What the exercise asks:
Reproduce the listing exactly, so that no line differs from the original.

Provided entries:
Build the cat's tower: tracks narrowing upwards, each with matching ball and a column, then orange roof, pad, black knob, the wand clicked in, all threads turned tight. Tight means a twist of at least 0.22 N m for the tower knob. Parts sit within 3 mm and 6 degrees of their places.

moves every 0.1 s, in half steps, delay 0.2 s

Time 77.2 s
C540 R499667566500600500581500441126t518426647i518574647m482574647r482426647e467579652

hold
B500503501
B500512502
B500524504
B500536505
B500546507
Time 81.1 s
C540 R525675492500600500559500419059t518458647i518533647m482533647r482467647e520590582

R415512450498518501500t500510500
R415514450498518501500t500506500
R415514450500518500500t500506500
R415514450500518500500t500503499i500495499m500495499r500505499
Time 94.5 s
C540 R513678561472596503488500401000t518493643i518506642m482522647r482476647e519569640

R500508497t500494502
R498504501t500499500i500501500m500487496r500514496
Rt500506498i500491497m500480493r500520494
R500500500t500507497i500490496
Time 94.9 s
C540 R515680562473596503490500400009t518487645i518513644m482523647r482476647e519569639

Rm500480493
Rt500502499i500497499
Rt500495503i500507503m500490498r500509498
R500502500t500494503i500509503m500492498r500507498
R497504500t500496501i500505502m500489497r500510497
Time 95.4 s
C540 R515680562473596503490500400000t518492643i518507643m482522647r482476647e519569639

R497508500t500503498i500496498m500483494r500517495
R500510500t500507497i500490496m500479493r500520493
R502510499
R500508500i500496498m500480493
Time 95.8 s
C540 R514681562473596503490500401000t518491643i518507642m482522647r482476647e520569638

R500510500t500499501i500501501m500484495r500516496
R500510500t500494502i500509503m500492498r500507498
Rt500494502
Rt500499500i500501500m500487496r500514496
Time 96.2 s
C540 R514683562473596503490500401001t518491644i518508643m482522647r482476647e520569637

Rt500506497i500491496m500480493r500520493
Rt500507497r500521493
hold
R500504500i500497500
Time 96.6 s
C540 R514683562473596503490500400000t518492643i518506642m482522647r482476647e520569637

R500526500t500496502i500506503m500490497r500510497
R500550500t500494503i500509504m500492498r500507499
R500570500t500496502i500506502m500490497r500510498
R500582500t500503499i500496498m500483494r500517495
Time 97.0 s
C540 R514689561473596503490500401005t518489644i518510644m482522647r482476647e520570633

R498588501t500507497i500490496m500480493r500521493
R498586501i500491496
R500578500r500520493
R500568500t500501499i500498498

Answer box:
Build the cat's tower: tracks narrowing upwards, each with matching ball and a column, then orange roof, pad, black knob, the wand clicked in, all threads turned tight. Tight means a twist of at least 0.22 N m for the tower knob. Parts sit within 3 mm and 6 degrees of their places.

moves every 0.1 s, in half steps, delay 0.2 s

Time 77.2 s
C540 R499667566500600500581500441126t518426647i518574647m482574647r482426647e467579652

hold
B500503501
B500512502
B500524504
B500536505
B500546507
Time 81.1 s
C540 R525675492500600500559500419059t518458647i518533647m482533647r482467647e520590582

R415512450498518501500t500510500
R415514450498518501500t500506500
R415514450500518500500t500506500
R415514450500518500500t500503499i500495499m500495499r500505499
Time 94.5 s
C540 R513678561472596503488500401000t518493643i518506642m482522647r482476647e519569640

R500508497t500494502
R498504501t500499500i500501500m500487496r500514496
Rt500506498i500491497m500480493r500520494
R500500500t500507497i500490496
Time 94.9 s
C540 R515680562473596503490500400009t518487645i518513644m482523647r482476647e519569639

Rm500480493
Rt500502499i500497499
Rt500495503i500507503m500490498r500509498
R500502500t500494503i500509503m500492498r500507498
R497504500t500496501i500505502m500489497r500510497
Time 95.4 s
C540 R515680562473596503490500400000t518492643i518507643m482522647r482476647e519569639

R497508500t500503498i500496498m500483494r500517495
R500510500t500507497i500490496m500479493r500520493
R502510499
R500508500i500496498m500480493
Time 95.8 s
C540 R514681562473596503490500401000t518491643i518507642m482522647r482476647e520569638

R500510500t500499501i500501501m500484495r500516496
R500510500t500494502i500509503m500492498r500507498
Rt500494502
Rt500499500i500501500m500487496r500514496
Time 96.2 s
C540 R514683562473596503490500401001t518491644i518508643m482522647r482476647e520569637

Rt500506497i500491496m500480493r500520493
Rt500507497r500521493
hold
R500504500i500497500
Time 96.6 s
C540 R514683562473596503490500400000t518492643i518506642m482522647r482476647e520569637

R500526500t500496502i500506503m500490497r500510497
R500550500t500494503i500509504m500492498r500507499
R500570500t500496502i500506502m500490497r500510498
R500582500t500503499i500496498m500483494r500517495
Time 97.0 s
C540 R514689561473596503490500401005t518489644i518510644m482522647r482476647e520570633

R498588501t500507497i500490496m500480493r500521493
R498586501i500491496
R500578500r500520493
R500568500t500501499i500498498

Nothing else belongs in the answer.